Een andere gelijkenis met de apenrots is ook opvallend. De apen in de onderste regionen zorgen voor de aanvoer van bananen. Deze worden naar de opper-aap gebracht. Deze neemt een gezonde portie voor zichzelf en deelt de rest uit naar beneden. Indien op een dag het aantal aangevoerde bananen afneemt, heeft dat geen gevolgen voor de opper-aap. Maar volgt er een oekaze naar beneden om te bezuinigen. Ik ken locaties die vanwege een stevige apenrots meer dan twintig procent van hun bananen kwijt zijn, hetgeen niet weerspiegeld wordt in de salarissen van de opper-apen.
De linker driehoek in figuur 2 stelt de apenrots of het organogram voor van een schoolorganisatie. De rechter driehoek geeft het niveau aan van de ondersteuning van de linkerkolom (door stafmedewerkers, secretaressen, conciërges).

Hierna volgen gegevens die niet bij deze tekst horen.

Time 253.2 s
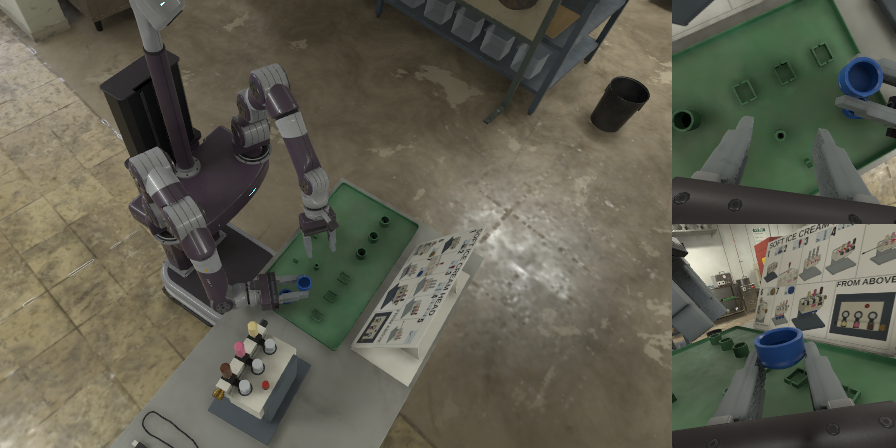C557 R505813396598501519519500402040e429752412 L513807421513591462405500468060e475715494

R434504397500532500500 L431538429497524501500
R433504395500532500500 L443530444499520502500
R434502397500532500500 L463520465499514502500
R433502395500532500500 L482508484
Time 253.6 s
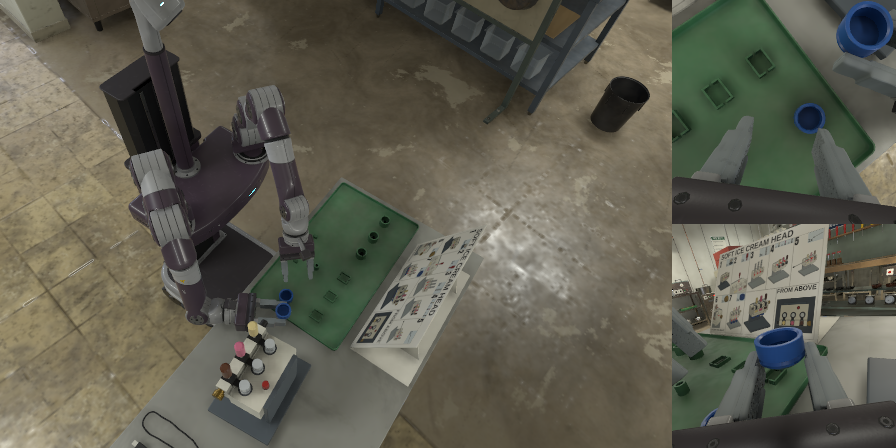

Hoe hoger in de organisatie, hoe beter de ondersteuning geregeld is (grote centrale bureaus voor het innen van de bananen, hoogingeschaalde secretaressen, mooie behuizing). Door het adagium van ‘verantwoordelijkheid laag in de organisatie leggen’ (met behoud van de apenrots) is de situatie ontstaan dat erg onderbetaalde teamleiders, sectordirecteuren en afdelingsleiders met minimale ondersteuning een zware klus moeten klaren. Zij vertonen het echte leiderschap, voeren met erg veel mensen functioneringsgesprekken, in tegenstelling tot de opper-aap. Het leiderschap, dat nu zo nodig is in onderwijsorganisaties, is door deze beweging verzwakt. Zwak leiderschap vormt de belangrijkste bottleneck in de omvorming van scholen tot professionele organisaties.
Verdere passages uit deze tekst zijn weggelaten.